若选择的点是割点,则通过删除他的边能获得的每个子树的子树大小\(siz\)都与\((n-siz)\)构成答案;所有割出的子树大小和为\(sum\),\((n-sum-1)\)\(sum+1\)又能构成答案;最后还有该点和其他所有点构成答案\((n-1)\)

若该点不是割点,删除并不会影响图的连通性,所以答案为\(2*(n-1)\)

#include <bits/stdc++.h>
using namespace std;

#define ll long long
#define fastio ios::sync_with_stdio(false),cin.tie(NULL),cout.tie(NULL)

const int maxn = 1e6 + 10;

struct edge {
	int to, next;
}e[maxn << 1];

int head[maxn], edge_cnt;

inline void add(int from,int to)
{
	e[++edge_cnt] = { to,head[from] };
	head[from] = edge_cnt;
}

int dfn[maxn], low[maxn], num;
ll ans[maxn], siz[maxn];
bool cut[maxn];

int n, m;

void tarjan(int from)
{
	dfn[from] = low[from] = ++num; siz[from] = 1;
	ans[from] = 0;
	int flag = 0;
	ll sum = 0;
	for (int i = head[from]; i != -1; i = e[i].next)
	{
		int to = e[i].to;
		if (!dfn[to])
		{
			tarjan(to);
			siz[from] += siz[to];
			low[from] = min(low[from], low[to]);
			if (low[to] >= dfn[from])
			{
				flag++;
				ans[from] += siz[to] * (n - siz[to]);
				sum += siz[to];
				if (from != 1 || flag > 1)
					cut[from] = 1;
			}
		}
		else
			low[from] = min(low[from], dfn[to]);
	}
	if (cut[from])
		ans[from] += (n - 1) + (n - sum - 1) * (sum + 1);
	else
		ans[from] = 2 * (n - 1);
}

int main() 
{
	fastio;
	cin >> n >> m;
	memset(head, -1, sizeof(head));
	while (m--)
	{
		int x, y;
		cin >> x >> y;
		if (x == y)continue;
		add(x, y), add(y, x);
	}
	num = 0;
	tarjan(1);
	for (int i = 1; i <= n; i++)
		cout << ans[i] << endl;
	return 0;
}

②Mr. Young's Picture Permutations(线性dp)

dp[a][b][c][d][e]表示从第一行到第五行分别的a、b、c、d、e人的合法状态集合的大小,每次转移可以这样理解:
将上一状态所有已排好人的身高全部++,然后在你需要转移的位置(选取的行的末尾)插入一个大小为1的人也合法。
(因为行人数从1到5逐行不升)
状态转移方程:太多了看代码

#include <bits/stdc++.h>
using namespace std;

#define ll long long
#define fastio ios::sync_with_stdio(false),cin.tie(NULL),cout.tie(NULL)
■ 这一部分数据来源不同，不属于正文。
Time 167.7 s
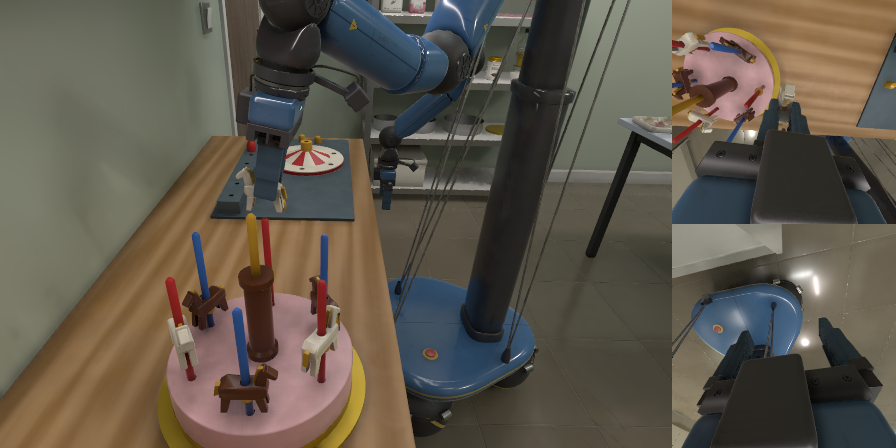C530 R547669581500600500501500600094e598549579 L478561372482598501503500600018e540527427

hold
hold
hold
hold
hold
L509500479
const int maxn = 1e6 + 10;

ll dp[31][31][31][31][31];

int main()
{
	fastio;
	int k;
	while (cin >> k, k)
	{
		int s[6] = { 0 };
		for (int i = 1; i <= k; i++)cin >> s[i];
        memset(dp,0,sizeof(dp));
		dp[0][0][0][0][0] = 1;
		for (int a = 0; a <= s[1]; a++)
			for (int b = 0; b <= min(a, s[2]); b++)
				for (int c = 0; c <= min(b, s[3]); c++)
					for (int d = 0; d <= min(c, s[4]); d++)
						for (int e = 0; e <= min(d, s[5]); e++)
						{
							ll& x = dp[a][b][c][d][e];
							if (a && a - 1 >= b) x += dp[a - 1][b][c][d][e];
							if (b && b - 1 >= c) x += dp[a][b - 1][c][d][e];
							if (c && c - 1 >= d) x += dp[a][b][c - 1][d][e];
							if (d && d - 1 >= e) x += dp[a][b][c][d - 1][e];
							if (e) x += dp[a][b][c][d][e - 1];
						}
		cout << dp[s[1]][s[2]][s[3]][s[4]][s[5]] << endl;
	}
	return 0;
}

③LCIS(线性dp)

以dp[i][j]并不能表示以a[i]和b[j]结尾的两串的最长LCIS,因为这里为了避免重复转移(如果根据\(LCS\)转移方程当a[i]!=b[j]时\(dp[i][j] = max(dp[i - 1][j],dp[i][j-1])\),当\(a[i]=2,b[j1]=b[j2]=2\)时,会在a[i]==b[j]的转移中重复转移。因此转移只能dp[i][j]=dp[i-1][j]。之前得到的最长dp不一定能转移到dp[n][n].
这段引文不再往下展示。